Mr. COBURN. Mr. President, I rise to voice my concerns regarding S. 388, a bill to prohibit Members of Congress and the President from receiving pay during government shutdowns. While I believe it is important we in Congress lead by example, I am concerned this bill does not go far enough. Every bill that Senate moves this Congress should send a clear message to the American taxpayer that we are serious about our Nation's finances, the economic struggles being faced by our fellow citizens across the country, and the future of this great country.

If we are going to prohibit pay for Members of Congress and the President, we must also include members of the President's Cabinet, for example.

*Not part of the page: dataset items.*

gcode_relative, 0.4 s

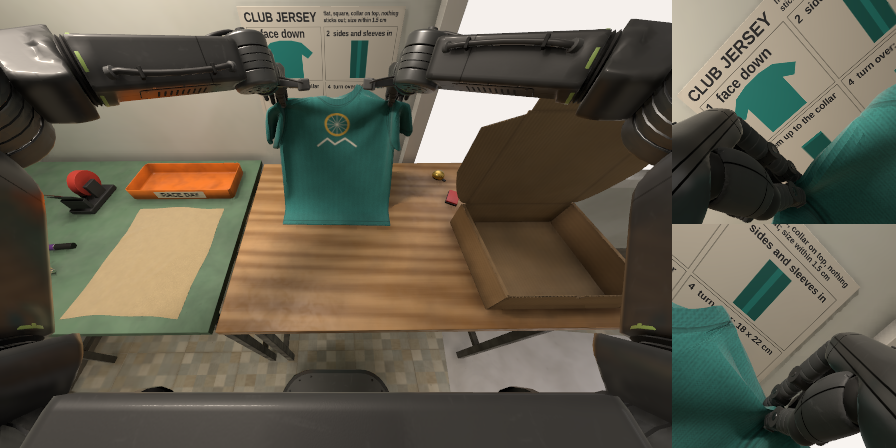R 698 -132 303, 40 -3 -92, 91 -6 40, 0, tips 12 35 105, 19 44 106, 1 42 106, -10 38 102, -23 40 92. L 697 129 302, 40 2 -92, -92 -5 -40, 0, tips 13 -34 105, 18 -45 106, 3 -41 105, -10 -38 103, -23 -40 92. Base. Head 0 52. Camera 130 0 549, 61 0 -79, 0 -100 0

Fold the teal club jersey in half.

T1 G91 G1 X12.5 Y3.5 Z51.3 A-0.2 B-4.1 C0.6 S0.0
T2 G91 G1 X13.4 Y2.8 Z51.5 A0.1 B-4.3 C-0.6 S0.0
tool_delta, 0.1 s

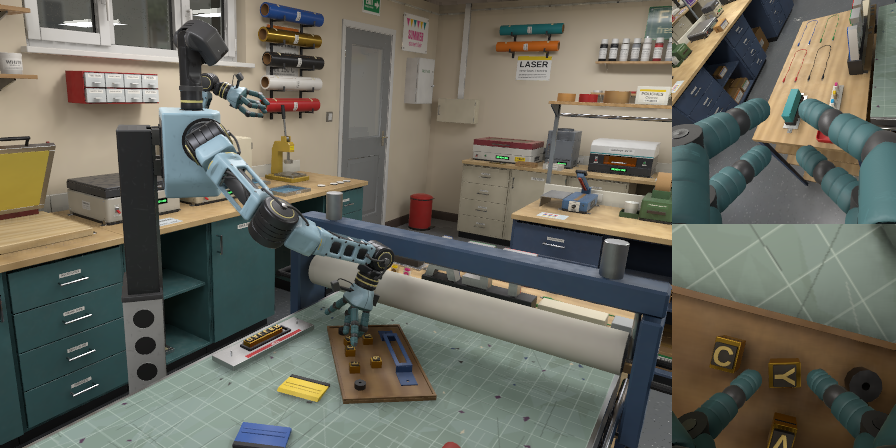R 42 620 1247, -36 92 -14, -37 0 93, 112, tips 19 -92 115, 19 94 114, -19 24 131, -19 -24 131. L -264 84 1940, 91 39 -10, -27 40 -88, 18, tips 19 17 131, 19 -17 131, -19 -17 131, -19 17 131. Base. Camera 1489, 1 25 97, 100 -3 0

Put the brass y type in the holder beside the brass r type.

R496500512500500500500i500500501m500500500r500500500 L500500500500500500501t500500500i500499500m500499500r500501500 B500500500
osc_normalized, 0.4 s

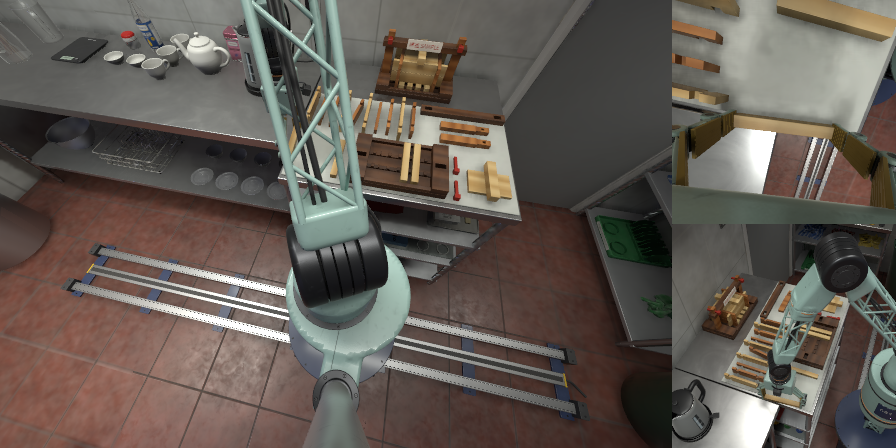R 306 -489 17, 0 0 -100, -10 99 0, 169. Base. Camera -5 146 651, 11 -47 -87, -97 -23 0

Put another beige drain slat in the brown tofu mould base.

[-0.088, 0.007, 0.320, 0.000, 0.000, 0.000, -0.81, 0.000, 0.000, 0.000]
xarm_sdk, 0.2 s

The bill prohibits retroactive pay for Members of Congress and the President who would not be paid during a government shutdown. This prohibition on retroactive pay should also apply to nonessential Federal Government employees who would be furloughed during a government shutdown. It is unfair to force hard-working Americans to pay the salaries of politicians who have failed to do their jobs or government employees who did not have to report to work because they are nonessential.

It is also my opinion that this legislation encourages Members of Congress to raise the debt ceiling. Clearly Congress does not need any more incentive to borrow and spend money or raise the debt ceiling. Since March of 1996 Congress has raised the debt limit 12 times. In 1995, the gross Federal debt was $4.92 trillion. Today, the national debt exceeds $14 trillion. We should not be passing legislation incentivizing more borrowing and debt. If anything, this bill should reduce Members' pay if they increase the debt limit, not the other way around.

I am also concerned with the timing and need for this bill. Prior to the Presidents Day recess, the House of Representatives passed a bill funding the operations of the Federal Government through the remainder of the fiscal year that included over $60 billion in spending reductions. Unfortunately, the Senate, which has not passed a single appropriations bill for fiscal year 2011, once again failed to act on this bill. And just today, the House passed a 2-week continuing resolution that the Senate will pass. It is about time for the Senate to do its most basic job--ensuring the continued operations of the Federal Government in a fiscally responsible manner.

With government spending at unsustainable levels, it is imperative that every Member of Congress make hard choices regarding Federal spending and cut waste, fraud, abuse, and duplication at every level of government.